- Interactive map of Pichigua
- Country: Peru
- Region: Cusco
- Province: Espinar
- Founded: August 29, 1834
- Capital: Pichigua

Government
- • Mayor: Severiano Chara Labra

Area
- • Total: 288.76 km^{2} (111.49 sq mi)
- Elevation: 3,870 m (12,700 ft)

Population (2005 census)
- • Total: 3,791
- • Density: 13.13/km^{2} (34.00/sq mi)
- Time zone: UTC-5 (PET)
- UBIGEO: 080806

= Pichigua District =

Pichigua District is one of eight districts of the Espinar Province in Peru.

== Geography ==
One of the highest peaks of the district is Laramani at approximately 4922 m.
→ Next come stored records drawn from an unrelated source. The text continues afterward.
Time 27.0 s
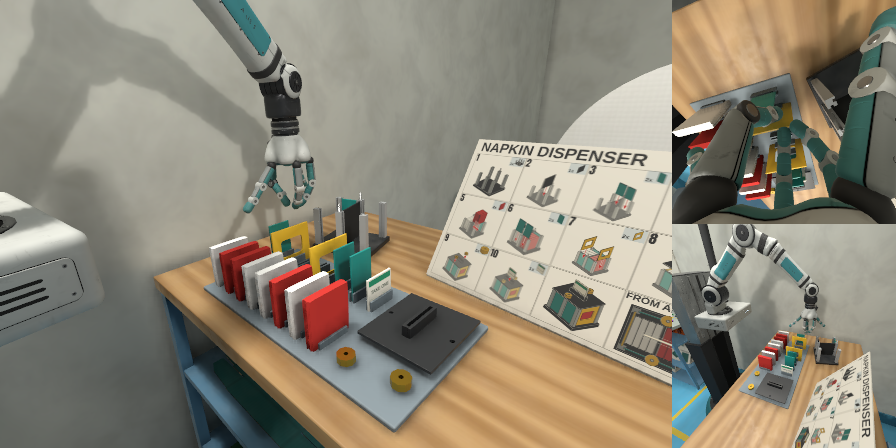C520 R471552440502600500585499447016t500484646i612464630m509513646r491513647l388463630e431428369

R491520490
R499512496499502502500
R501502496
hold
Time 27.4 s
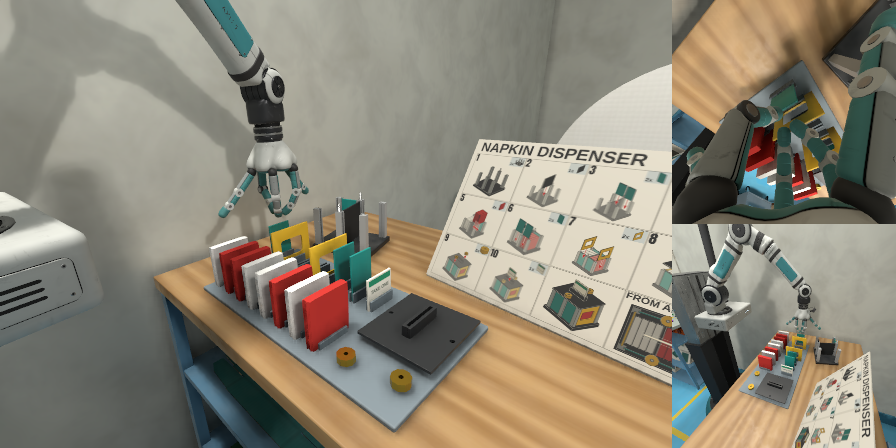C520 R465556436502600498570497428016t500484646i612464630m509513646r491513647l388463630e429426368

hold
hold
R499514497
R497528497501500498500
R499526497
Other mountains are listed below:

- Anku Supa
- Ararankha
- Ch'uspini
- Kuntur Sayana
- Muru Pata
- Muru Sirk'a
- Puma Ichhu Pukara
- Qurani
- Waya Muqu

== Ethnic groups ==
The people in the district are mainly indigenous citizens of Quechua descent. Quechua is the language which the majority of the population (87.16%) learnt to speak in childhood, 12.40% of the residents started speaking using the Spanish language (2007 Peru Census).